I work with hundreds of interns, and 40 to 50 percent say: I don't have enough to do. So this is a huge concern. But this is an extraordinary opportunity for you to show your initiative, unlike college, where you wait around for someone to tell you what to do. You don't say to your professor, I thought it would be a great idea to just write a paper for you. I know you didn't assign it. But I had some free time, and I just put together a little paper. Thought you might like it. Obviously your professor would look at you like you had three heads. But if you don't say that in the working world, you're fundamentally selling yourself short on the internship. So: initiative, initiative, initiative. If you don't have enough to do, figure out something to do.
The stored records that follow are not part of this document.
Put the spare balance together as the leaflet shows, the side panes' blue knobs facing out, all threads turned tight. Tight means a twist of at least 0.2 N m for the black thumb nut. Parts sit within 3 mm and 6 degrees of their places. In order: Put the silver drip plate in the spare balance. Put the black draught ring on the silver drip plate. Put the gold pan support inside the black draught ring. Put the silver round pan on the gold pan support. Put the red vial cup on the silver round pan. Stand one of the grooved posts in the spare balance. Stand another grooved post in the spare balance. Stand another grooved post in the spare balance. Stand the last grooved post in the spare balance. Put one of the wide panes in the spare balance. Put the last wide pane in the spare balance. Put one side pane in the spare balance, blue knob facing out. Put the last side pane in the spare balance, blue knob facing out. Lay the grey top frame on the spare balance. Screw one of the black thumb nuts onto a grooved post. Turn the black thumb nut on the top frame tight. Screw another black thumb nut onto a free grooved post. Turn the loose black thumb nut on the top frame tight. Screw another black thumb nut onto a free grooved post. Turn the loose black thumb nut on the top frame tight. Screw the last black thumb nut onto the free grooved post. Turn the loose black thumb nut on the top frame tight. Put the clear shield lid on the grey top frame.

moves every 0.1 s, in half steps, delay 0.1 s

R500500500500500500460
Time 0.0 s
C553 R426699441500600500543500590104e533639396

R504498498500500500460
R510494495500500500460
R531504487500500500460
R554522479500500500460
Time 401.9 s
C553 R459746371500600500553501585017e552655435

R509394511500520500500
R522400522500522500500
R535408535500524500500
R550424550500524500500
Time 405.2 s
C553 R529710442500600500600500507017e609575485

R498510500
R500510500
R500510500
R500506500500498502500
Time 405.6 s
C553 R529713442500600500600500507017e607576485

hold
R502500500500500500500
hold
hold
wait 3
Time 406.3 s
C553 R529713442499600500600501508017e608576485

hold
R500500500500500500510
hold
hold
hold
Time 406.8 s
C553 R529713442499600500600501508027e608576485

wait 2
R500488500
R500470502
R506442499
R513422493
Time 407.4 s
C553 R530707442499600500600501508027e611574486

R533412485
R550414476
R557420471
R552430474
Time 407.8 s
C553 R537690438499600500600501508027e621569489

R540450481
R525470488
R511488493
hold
Hey, I thought it'd be a great idea if I updated the filing system. Don't ask for permission; ask for forgiveness. Use this as an opportunity to explore and investigate different pieces of the business. See if you can shadow the sales guy; see if you can spend a day in marketing. Explore within the organization. Don't just sit at your desk and surf the Internet all day because you have nothing to do. That is unacceptable.

Woe No. 4: The other interns are stealing the limelight.


You want to do what you feel is the right and appropriate thing to do. That means not back stabbing people. Not stepping on toes. Not doing anything overly aggressive. One of the most important things you can do is establish a strong, trusting relationship with your manager. You'll feel more comfortable talking to them about your ability to get projects done. That will provide a foundation on which your internship can thrive. So if you feel like other people are stepping all over your stuff, you walk in to your boss and say, I want a chance to do something or work on a project. It seems like some of the other projects are taken. I thought it would be a great idea if I did this; is this OK? It's a chance for you to let your initiative shine through, if everyone else is sucking everything up, and establish that relationship with your manager.